I find it completely astounding that 80+ MB of memory is required to run these Ruby web apps.Because memory is cheap nowadays, people use more of it, in the same way that most desktop OSs now couldn't boot on a 32MB machine, and often require something like 2GB of RAM just to function acceptably. Like money inflation, sometimes this is hard to accept :)
Of course Rails comes with a whole load of convenience code built in, which is loaded for each process and not always shared, people use gems, which are also loaded, people add apps on top, and people use in-memory caches etc. Those figures I quoted are for real world apps which pull in quite a lot of other code, though they are just taken from top/passenger-memory-stats, so take that with a pinch of salt.

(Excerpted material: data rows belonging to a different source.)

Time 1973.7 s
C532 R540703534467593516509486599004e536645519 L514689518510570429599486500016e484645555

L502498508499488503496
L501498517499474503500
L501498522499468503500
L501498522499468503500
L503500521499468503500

People use all that code because it's easier than reinventing the world each time, and developer time costs more than memory over the long term as sites are developed.
If you want to cut things right down, hello world in rails is around 40MB. Sinatra (another rack-based Ruby framework) does less and consumes about 20MB per process, so less again. A bare-bones script doing direct db access and some string manipulation (similar to those you were running back in the 90s) would probably take far less again and fit easily on your 32MB server, or of course perl is perfectly adequate too and might take less again (sorry no idea there) if you don't use a framework.

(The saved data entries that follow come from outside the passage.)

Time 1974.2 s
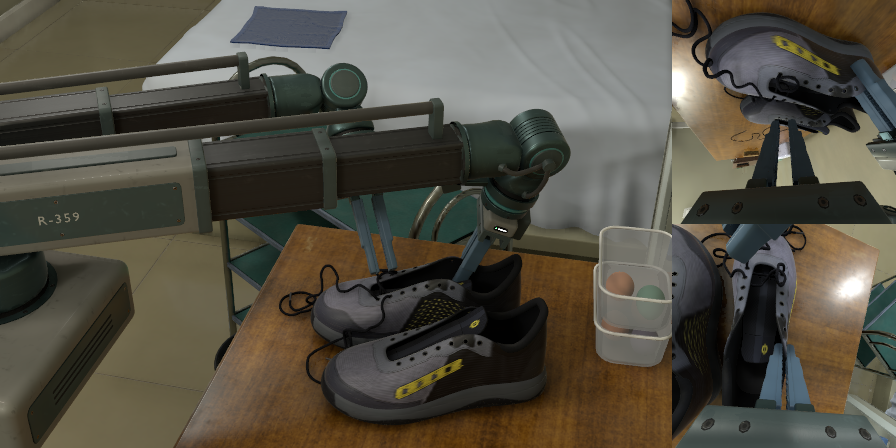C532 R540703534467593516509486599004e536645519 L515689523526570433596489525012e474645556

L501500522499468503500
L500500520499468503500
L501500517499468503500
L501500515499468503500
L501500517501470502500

I suspect for most frameworks that you might use in perl though you'd see similar resource usage nowadays, simply because the resources are there and there is less cost for memory, and more cost for development time. Would be interesting to see figures for other frameworks/platforms which do similar work to Rails, as many are probably better on this front. Revel in Go for example takes around 5MB for a simple app, but it does far less at present - I suspect it'd remain far better for memory and performance though, even with extras like an ORM.